Я отклонил закон в том виде, в каком он был принят Федеральным Собранием. Направил в Совет Федерации и Государственную Думу свои предложения по совершенствованию закона. И ислам, и буддизм, и иудаизм, и другие традиционные для нашей страны религии, и представительства самых разных мировых церквей должны иметь в законе чёткую опору, государственные гарантии.
Вскоре закон был принят с президентскими поправками.
Так завершилась эта эпопея летом 1997 года.
Зелёная папка с прошениями о помиловании — самая трудная для меня. Как решать вопрос о жизни и смерти?
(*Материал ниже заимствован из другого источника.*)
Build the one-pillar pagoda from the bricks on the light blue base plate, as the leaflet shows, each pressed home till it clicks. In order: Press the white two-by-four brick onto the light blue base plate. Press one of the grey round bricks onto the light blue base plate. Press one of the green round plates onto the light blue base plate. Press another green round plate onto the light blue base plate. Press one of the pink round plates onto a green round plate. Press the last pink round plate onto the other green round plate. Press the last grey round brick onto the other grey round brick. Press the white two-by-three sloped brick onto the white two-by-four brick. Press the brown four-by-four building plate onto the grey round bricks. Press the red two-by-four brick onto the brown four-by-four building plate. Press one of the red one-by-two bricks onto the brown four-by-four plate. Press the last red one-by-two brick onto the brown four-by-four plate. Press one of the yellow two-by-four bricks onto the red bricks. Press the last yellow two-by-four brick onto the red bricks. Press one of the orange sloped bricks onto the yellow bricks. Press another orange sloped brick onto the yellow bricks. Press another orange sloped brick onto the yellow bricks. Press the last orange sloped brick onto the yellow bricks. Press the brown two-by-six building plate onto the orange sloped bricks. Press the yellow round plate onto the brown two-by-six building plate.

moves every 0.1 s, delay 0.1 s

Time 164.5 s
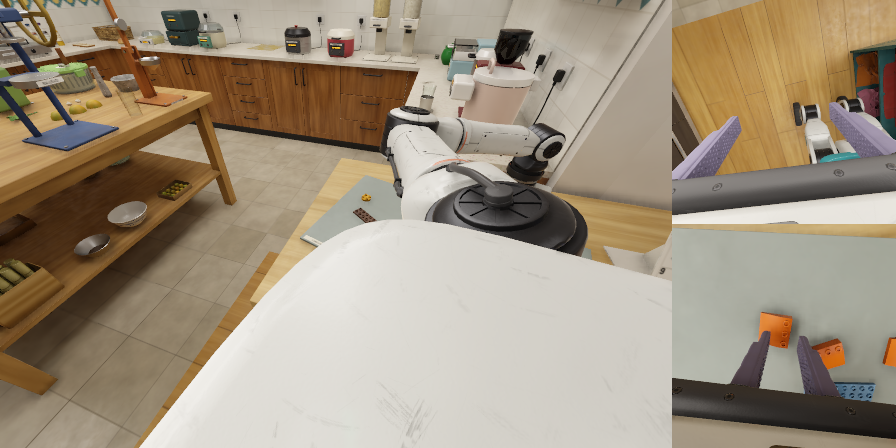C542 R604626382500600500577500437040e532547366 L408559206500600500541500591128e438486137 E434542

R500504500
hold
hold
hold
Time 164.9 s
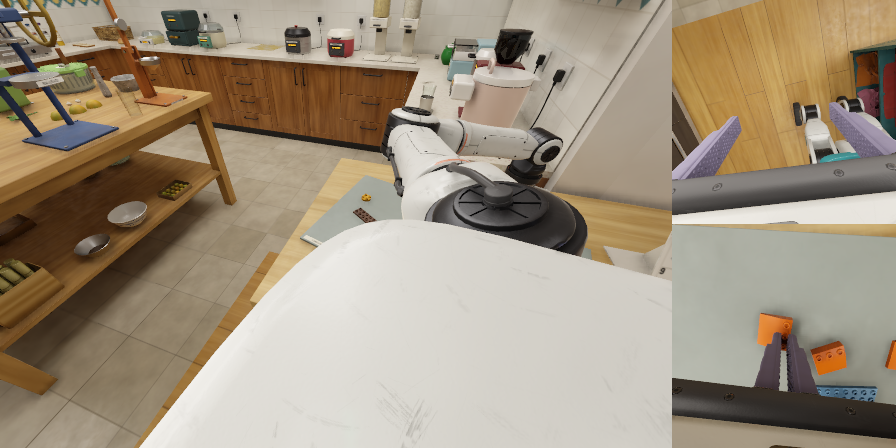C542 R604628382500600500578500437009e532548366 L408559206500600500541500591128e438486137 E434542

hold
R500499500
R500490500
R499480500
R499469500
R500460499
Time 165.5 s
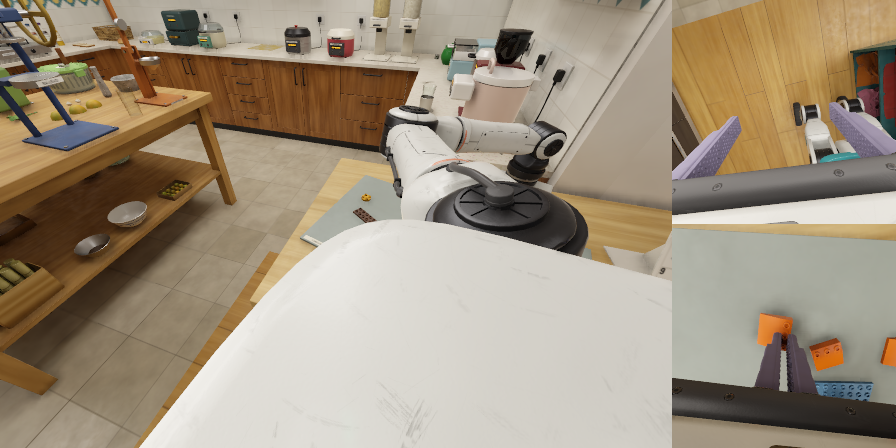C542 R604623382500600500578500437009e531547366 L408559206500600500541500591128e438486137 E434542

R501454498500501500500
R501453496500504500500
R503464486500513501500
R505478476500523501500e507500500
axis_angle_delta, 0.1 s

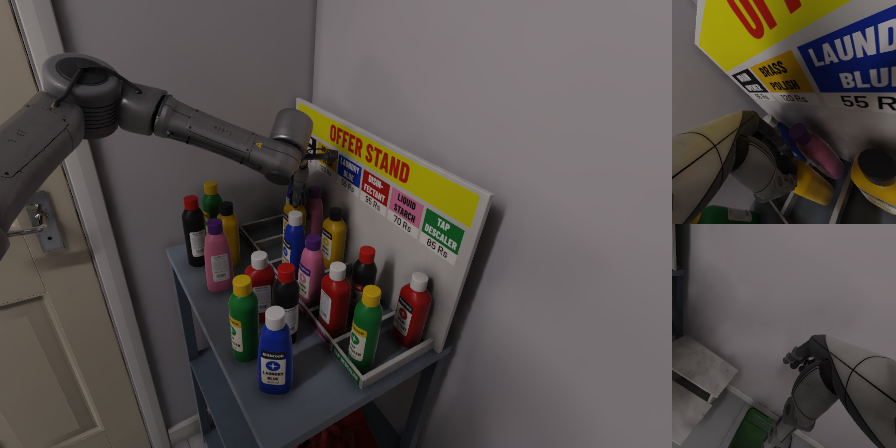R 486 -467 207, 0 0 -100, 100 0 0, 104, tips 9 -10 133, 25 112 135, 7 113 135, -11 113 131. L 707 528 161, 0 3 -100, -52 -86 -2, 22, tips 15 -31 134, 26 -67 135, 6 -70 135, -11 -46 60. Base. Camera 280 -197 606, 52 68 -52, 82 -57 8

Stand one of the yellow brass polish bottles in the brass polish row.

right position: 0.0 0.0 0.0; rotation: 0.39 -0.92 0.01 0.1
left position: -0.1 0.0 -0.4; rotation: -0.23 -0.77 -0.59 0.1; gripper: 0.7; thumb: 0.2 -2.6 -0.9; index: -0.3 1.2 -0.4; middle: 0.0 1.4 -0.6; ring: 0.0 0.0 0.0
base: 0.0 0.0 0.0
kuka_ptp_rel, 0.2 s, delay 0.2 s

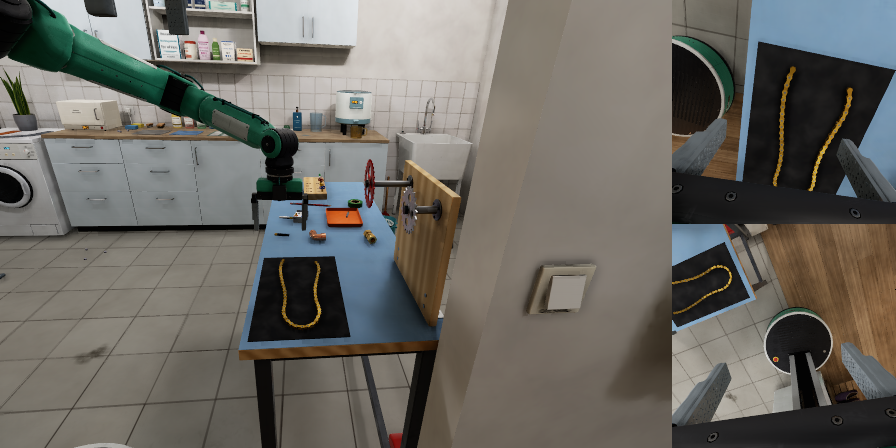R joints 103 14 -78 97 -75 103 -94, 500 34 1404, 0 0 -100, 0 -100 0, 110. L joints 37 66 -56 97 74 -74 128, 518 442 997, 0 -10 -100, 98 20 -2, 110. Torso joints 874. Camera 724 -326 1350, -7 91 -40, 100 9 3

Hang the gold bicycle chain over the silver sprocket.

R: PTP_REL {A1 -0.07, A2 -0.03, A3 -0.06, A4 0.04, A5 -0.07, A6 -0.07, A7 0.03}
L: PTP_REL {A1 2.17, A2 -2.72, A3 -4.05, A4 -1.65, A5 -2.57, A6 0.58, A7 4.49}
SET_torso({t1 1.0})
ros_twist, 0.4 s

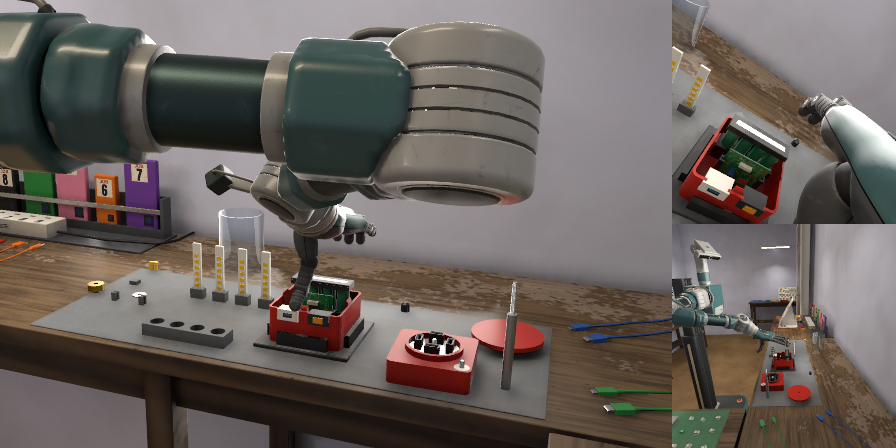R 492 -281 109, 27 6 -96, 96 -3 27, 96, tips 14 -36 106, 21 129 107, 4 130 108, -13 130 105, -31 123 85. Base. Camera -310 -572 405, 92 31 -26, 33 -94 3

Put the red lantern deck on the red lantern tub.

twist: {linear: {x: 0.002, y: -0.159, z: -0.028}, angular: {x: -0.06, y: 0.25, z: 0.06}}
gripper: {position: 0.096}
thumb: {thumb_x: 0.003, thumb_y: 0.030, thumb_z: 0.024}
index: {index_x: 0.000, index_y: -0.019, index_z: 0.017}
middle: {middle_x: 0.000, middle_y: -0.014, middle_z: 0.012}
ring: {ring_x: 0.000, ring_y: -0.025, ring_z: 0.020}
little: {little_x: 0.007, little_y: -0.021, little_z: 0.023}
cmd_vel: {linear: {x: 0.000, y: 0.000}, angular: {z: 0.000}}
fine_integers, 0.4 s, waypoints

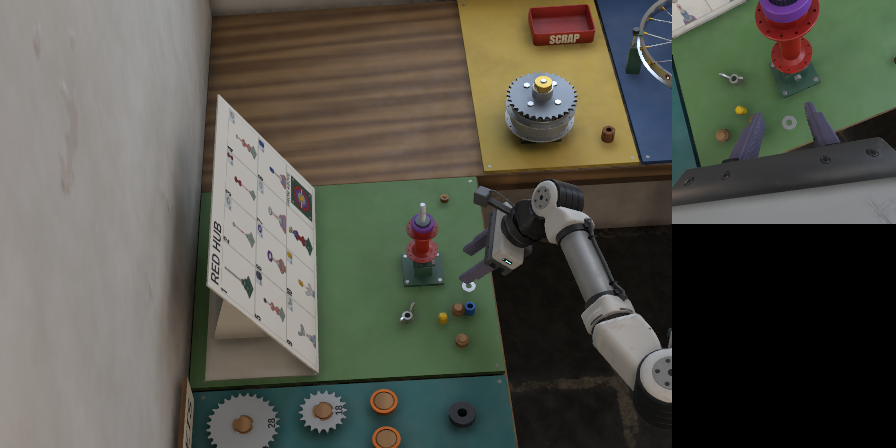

Как одним росчерком пера определить участь человека, о которой, по большому счёту, знает только Бог?
…Комиссия по помилованию при Президенте России под руководством известного писателя Анатолия Приставкина заседала раз в неделю. По каждому случаю эксперты — юристы, психологи — выносили свой вердикт. После этого заключение комиссии попадало мне на стол.
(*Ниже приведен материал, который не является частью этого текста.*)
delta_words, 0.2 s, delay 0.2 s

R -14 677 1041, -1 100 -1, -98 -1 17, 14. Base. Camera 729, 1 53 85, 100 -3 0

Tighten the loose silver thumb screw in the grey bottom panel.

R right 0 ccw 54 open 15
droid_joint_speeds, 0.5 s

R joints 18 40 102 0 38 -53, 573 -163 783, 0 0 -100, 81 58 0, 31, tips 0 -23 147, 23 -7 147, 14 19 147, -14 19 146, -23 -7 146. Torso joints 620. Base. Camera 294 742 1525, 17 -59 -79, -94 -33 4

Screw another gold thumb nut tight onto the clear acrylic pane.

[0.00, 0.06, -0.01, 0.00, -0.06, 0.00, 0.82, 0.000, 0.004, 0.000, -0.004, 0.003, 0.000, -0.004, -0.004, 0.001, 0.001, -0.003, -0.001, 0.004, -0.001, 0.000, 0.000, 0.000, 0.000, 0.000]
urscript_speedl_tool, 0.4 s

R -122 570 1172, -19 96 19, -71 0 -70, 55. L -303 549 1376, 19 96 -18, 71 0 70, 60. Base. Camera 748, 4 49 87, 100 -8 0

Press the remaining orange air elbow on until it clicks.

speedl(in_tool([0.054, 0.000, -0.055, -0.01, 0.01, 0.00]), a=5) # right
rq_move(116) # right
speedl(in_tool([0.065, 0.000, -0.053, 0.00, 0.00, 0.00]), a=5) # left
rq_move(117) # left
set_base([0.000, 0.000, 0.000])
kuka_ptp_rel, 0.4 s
Это были страшные, леденящие душу документы. Порой именно в их сухости, в спокойном перечислении был весь ужас.
Гражданин Б., 1971 года рождения, имеет мать, ранее не судим… Приговорён к смертной казни за убийство из автомата начальника караула лейтенанта П. и причинение тяжких телесных повреждений рядовому Д.
Я помнил этот эпизод. Эту историю. Солдат, расстрелявший своего начальника. Совсем молодой парень. Да, виновен, лишил жизни человека, молодого офицера, к тому же наверняка отца, главу семьи. Но кто знает, что там произошло, в его психике? Не выдержал испытаний? Сорвался? Какой надлом произошёл в этой неокрепшей душе? Я согласен с аргументами комиссии — помиловать. Тем более что амнистии по таким статьям у нас не бывает, а ему теперь предстоит отбыть наказание сроком пятнадцать лет.
Гражданин М., 1973 года рождения, холост, ранее не судим, приговорён к смертной казни за изнасилование и убийство девушки, а также за изнасилование трех малолетних.
Я очень долго колебался. Казалось, что оставлять жизнь такому зверю — нельзя. И все же внял доводам комиссии. Смертная казнь была заменена двадцатью пятью годами лишения свободы. И после этого было установлено, что убийство и изнасилование девушки было совершено не им. Это выяснилось в ходе расследования другого уголовного дела, когда поступило заявление о явке с повинной от гражданина К. По другим преступлениям наказание М. было определено — 15 лет лишения свободы.